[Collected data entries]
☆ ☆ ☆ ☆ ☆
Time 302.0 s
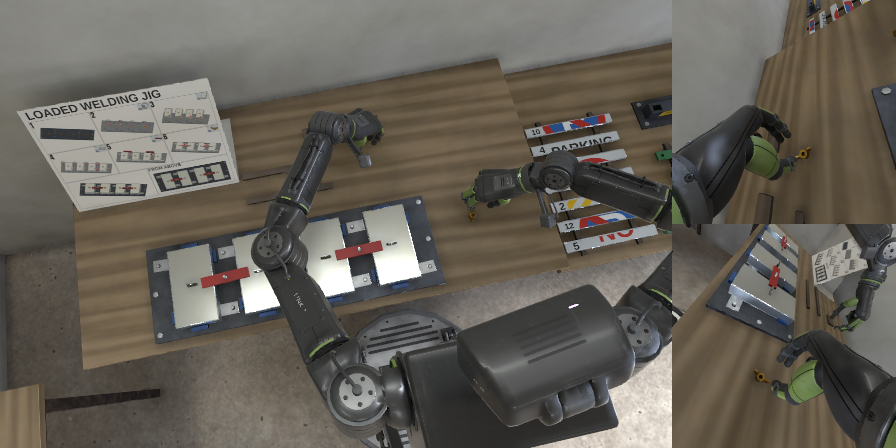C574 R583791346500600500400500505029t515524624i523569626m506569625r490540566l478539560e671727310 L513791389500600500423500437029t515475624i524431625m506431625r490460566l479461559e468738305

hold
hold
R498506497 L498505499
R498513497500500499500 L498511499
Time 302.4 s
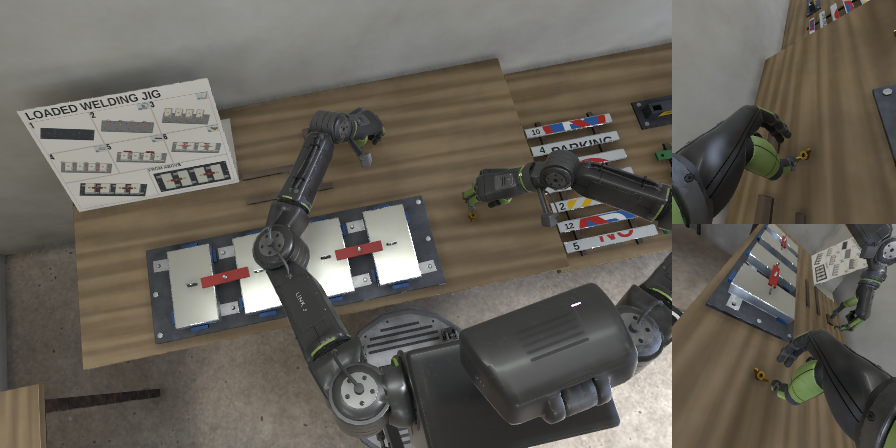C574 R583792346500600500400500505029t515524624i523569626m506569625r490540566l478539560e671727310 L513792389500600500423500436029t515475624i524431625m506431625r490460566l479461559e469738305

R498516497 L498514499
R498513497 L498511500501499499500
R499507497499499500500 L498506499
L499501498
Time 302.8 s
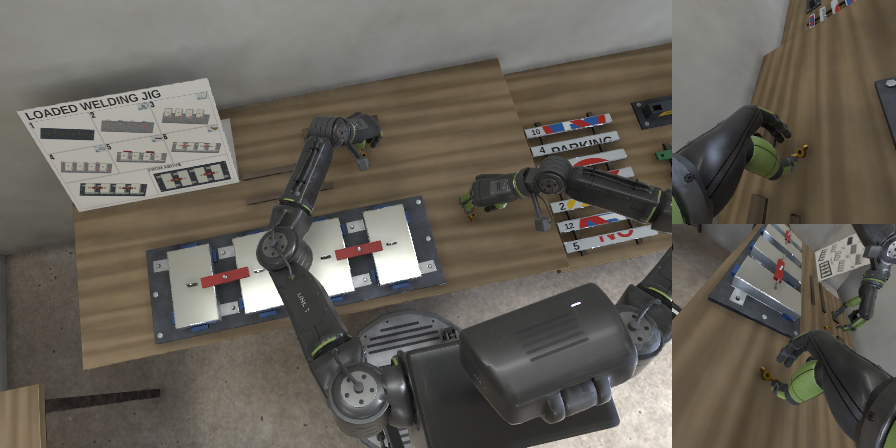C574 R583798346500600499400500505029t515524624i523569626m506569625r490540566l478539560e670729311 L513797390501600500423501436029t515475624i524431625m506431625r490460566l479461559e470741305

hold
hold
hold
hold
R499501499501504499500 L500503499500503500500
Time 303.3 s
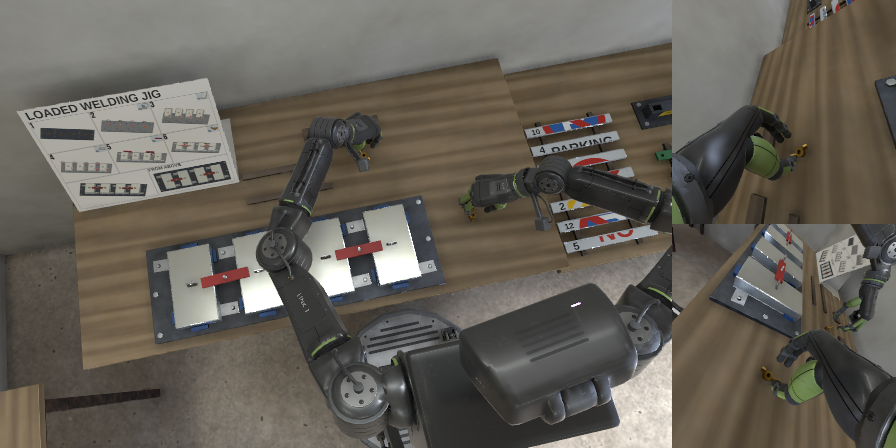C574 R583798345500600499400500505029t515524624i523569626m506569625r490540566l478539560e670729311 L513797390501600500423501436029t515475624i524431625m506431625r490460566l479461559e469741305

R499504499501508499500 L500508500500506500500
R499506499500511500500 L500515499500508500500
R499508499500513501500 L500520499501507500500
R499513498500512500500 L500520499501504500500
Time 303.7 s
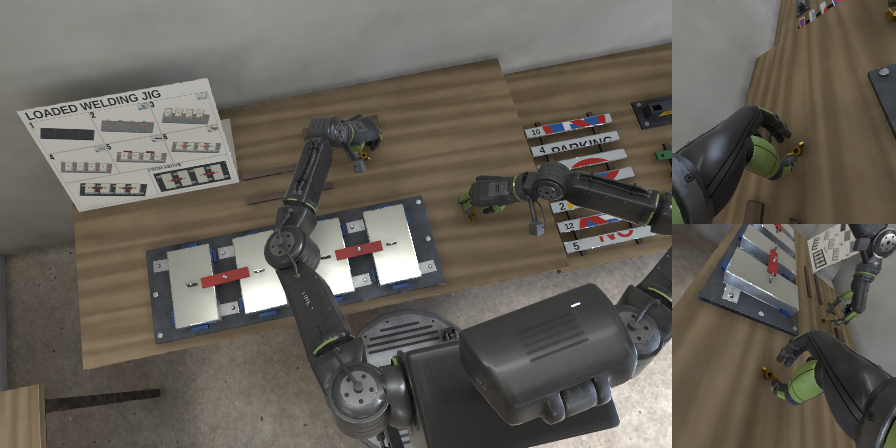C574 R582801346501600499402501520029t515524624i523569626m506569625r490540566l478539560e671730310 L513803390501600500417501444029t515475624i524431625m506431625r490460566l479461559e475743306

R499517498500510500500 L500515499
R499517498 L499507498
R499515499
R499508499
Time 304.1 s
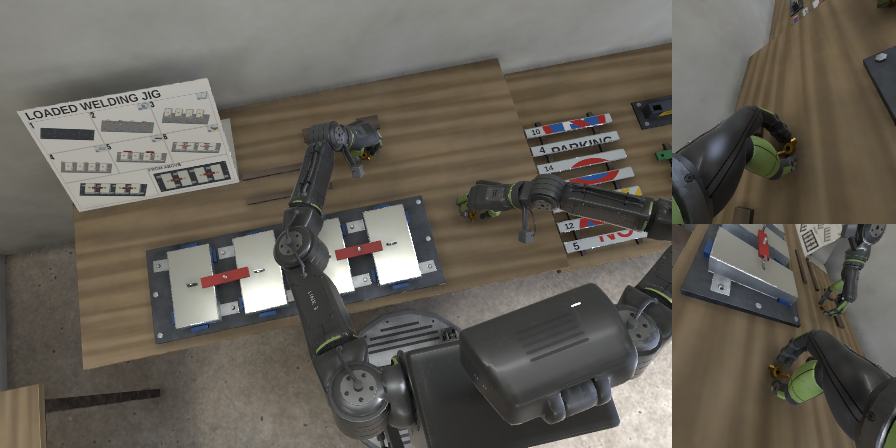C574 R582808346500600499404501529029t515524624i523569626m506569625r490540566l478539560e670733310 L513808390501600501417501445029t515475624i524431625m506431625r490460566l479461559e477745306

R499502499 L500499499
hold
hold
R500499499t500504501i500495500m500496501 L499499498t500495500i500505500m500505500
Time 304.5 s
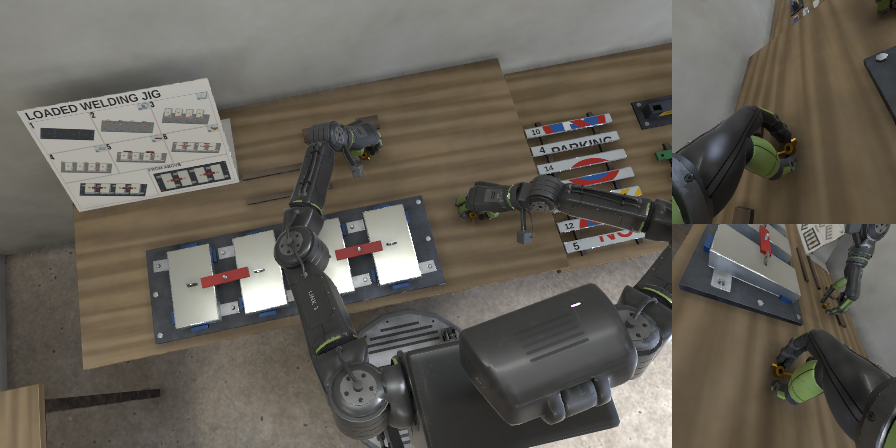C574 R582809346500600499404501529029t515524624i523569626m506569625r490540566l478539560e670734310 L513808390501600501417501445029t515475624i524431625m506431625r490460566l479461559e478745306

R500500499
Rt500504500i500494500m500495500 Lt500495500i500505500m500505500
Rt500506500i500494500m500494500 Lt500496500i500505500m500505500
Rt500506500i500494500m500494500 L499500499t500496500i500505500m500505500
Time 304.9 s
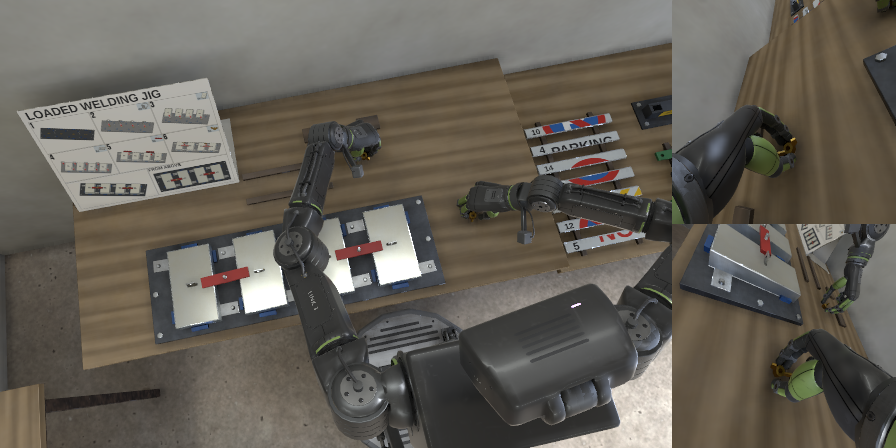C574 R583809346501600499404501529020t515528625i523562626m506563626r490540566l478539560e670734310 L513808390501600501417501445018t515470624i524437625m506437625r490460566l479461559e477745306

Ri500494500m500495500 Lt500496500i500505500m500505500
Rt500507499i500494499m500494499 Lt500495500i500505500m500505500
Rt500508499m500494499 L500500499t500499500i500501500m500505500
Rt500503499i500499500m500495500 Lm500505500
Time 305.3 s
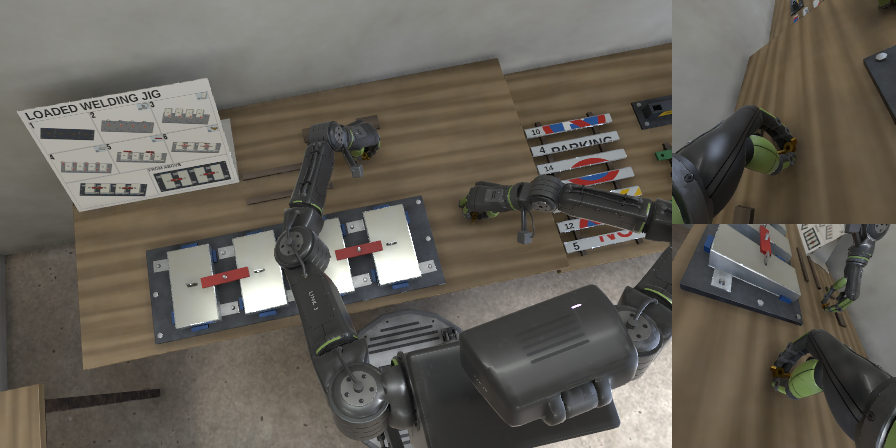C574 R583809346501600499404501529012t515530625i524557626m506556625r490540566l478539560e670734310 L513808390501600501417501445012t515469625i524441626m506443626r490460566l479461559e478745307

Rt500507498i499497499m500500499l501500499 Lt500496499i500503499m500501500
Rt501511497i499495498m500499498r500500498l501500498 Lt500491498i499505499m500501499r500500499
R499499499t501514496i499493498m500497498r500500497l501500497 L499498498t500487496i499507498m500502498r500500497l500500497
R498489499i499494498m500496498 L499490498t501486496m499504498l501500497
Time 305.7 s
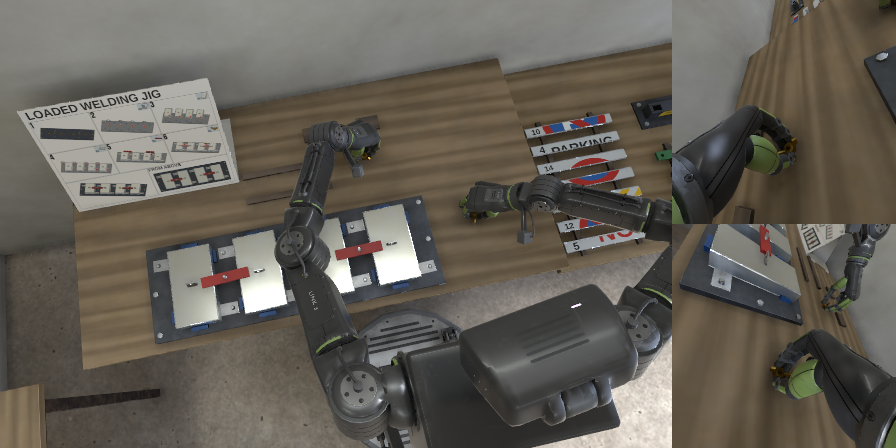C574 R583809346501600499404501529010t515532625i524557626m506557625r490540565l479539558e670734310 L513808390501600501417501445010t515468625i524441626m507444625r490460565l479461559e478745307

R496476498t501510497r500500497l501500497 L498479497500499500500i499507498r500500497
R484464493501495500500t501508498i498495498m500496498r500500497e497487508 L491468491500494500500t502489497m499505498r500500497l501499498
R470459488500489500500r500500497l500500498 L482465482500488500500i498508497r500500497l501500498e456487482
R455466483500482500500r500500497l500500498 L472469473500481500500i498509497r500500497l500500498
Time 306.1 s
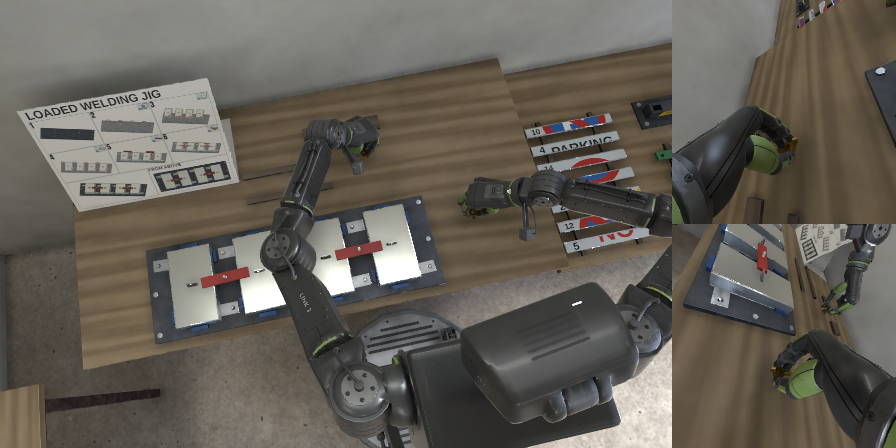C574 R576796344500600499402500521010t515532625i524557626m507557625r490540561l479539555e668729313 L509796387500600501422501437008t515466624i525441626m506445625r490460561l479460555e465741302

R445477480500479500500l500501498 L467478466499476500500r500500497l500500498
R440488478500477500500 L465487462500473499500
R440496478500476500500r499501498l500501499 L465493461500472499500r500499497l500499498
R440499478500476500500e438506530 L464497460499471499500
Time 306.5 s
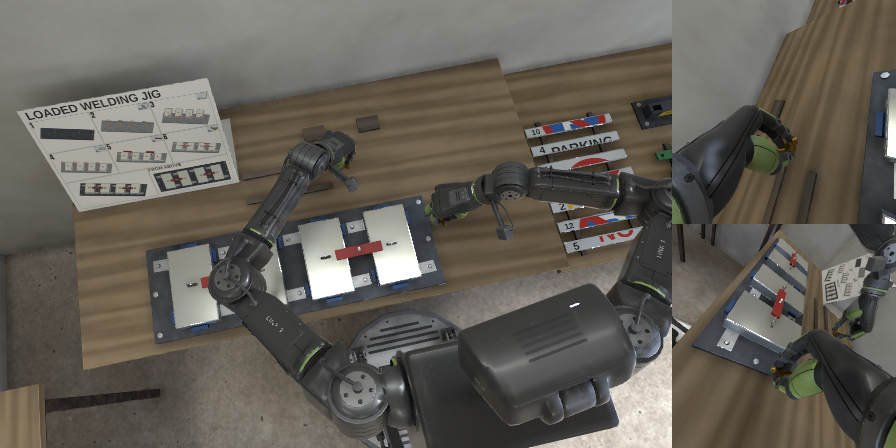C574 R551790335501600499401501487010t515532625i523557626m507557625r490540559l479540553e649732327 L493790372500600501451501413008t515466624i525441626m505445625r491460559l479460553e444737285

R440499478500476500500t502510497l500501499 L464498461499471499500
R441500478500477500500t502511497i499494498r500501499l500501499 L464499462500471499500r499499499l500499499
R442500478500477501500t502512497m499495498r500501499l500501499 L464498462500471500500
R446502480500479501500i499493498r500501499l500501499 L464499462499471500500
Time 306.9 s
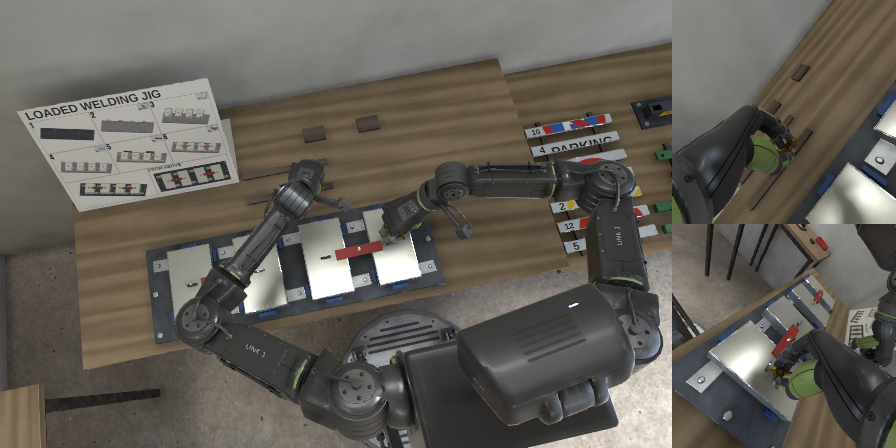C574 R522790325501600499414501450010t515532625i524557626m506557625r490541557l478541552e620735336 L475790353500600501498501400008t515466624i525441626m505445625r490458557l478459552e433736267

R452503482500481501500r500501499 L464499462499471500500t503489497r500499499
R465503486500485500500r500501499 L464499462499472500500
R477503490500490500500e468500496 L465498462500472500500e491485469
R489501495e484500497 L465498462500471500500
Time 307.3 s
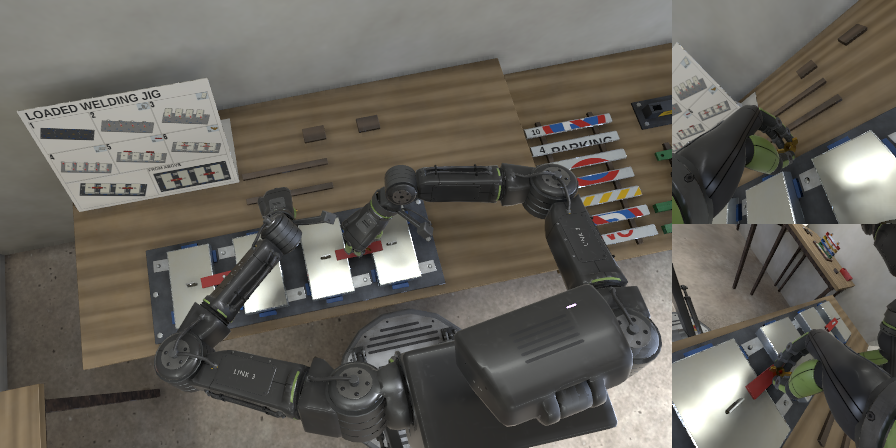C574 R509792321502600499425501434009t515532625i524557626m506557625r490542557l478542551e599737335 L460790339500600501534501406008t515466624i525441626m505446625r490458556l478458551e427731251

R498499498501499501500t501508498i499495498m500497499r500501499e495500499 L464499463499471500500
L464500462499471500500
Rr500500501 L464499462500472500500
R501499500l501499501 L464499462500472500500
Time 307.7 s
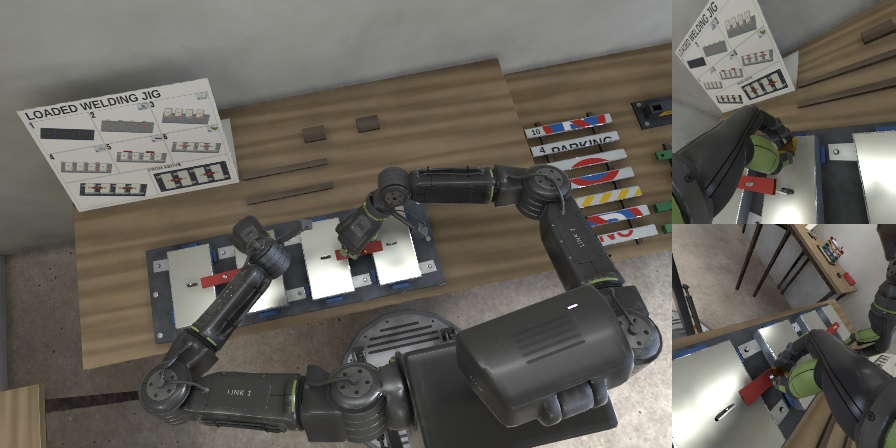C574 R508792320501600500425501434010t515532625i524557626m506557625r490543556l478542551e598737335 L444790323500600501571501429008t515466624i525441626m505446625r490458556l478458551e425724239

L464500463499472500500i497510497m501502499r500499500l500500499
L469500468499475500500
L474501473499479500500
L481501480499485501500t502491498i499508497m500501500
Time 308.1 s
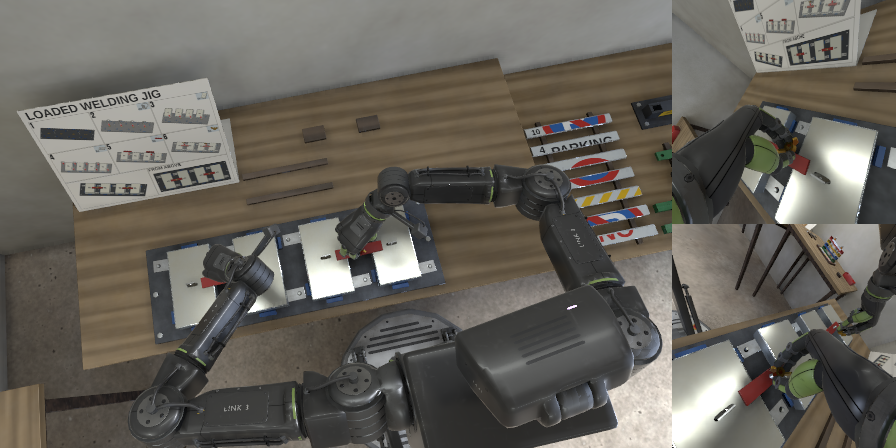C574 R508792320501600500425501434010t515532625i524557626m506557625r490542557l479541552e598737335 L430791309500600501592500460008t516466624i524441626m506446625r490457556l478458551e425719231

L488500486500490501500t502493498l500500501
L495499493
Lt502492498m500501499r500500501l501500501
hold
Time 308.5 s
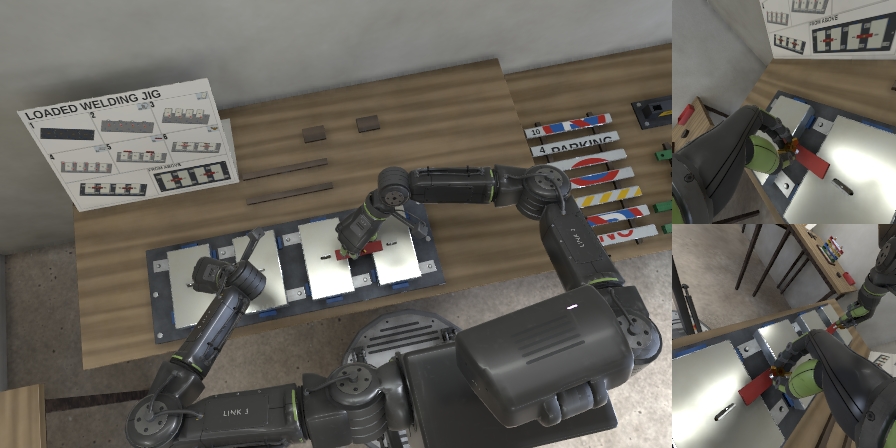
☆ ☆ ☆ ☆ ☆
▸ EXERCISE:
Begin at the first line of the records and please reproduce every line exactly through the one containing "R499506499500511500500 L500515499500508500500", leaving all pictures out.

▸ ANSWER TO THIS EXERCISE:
Time 302.0 s
C574 R583791346500600500400500505029t515524624i523569626m506569625r490540566l478539560e671727310 L513791389500600500423500437029t515475624i524431625m506431625r490460566l479461559e468738305

hold
hold
R498506497 L498505499
R498513497500500499500 L498511499
Time 302.4 s
C574 R583792346500600500400500505029t515524624i523569626m506569625r490540566l478539560e671727310 L513792389500600500423500436029t515475624i524431625m506431625r490460566l479461559e469738305

R498516497 L498514499
R498513497 L498511500501499499500
R499507497499499500500 L498506499
L499501498
Time 302.8 s
C574 R583798346500600499400500505029t515524624i523569626m506569625r490540566l478539560e670729311 L513797390501600500423501436029t515475624i524431625m506431625r490460566l479461559e470741305

hold
hold
hold
hold
R499501499501504499500 L500503499500503500500
Time 303.3 s
C574 R583798345500600499400500505029t515524624i523569626m506569625r490540566l478539560e670729311 L513797390501600500423501436029t515475624i524431625m506431625r490460566l479461559e469741305

R499504499501508499500 L500508500500506500500
R499506499500511500500 L500515499500508500500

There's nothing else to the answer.